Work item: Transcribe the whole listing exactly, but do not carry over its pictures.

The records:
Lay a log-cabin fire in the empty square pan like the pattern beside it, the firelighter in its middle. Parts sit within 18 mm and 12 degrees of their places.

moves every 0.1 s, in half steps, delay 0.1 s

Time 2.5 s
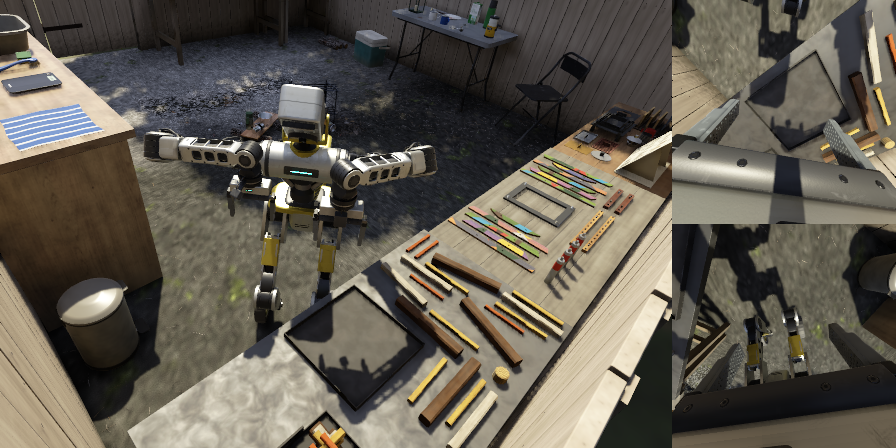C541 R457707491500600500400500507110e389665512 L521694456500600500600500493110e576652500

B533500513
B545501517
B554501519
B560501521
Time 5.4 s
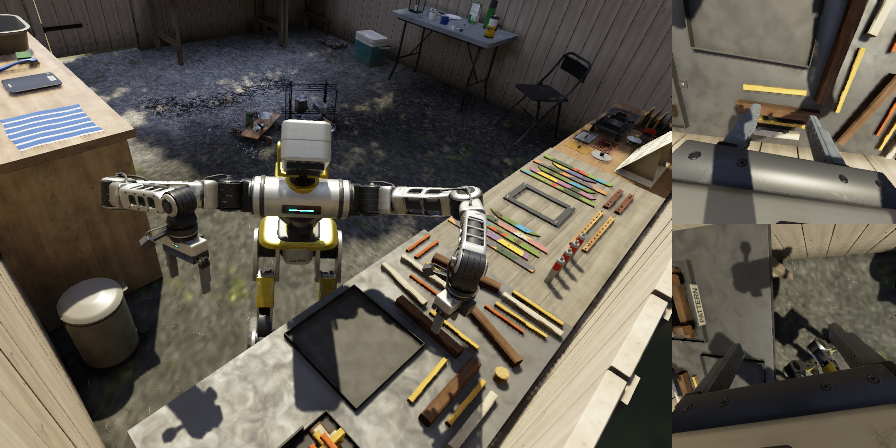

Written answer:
Lay a log-cabin fire in the empty square pan like the pattern beside it, the firelighter in its middle. Parts sit within 18 mm and 12 degrees of their places.

moves every 0.1 s, in half steps, delay 0.1 s

Time 2.5 s
C541 R457707491500600500400500507110e389665512 L521694456500600500600500493110e576652500

B533500513
B545501517
B554501519
B560501521
Time 5.4 s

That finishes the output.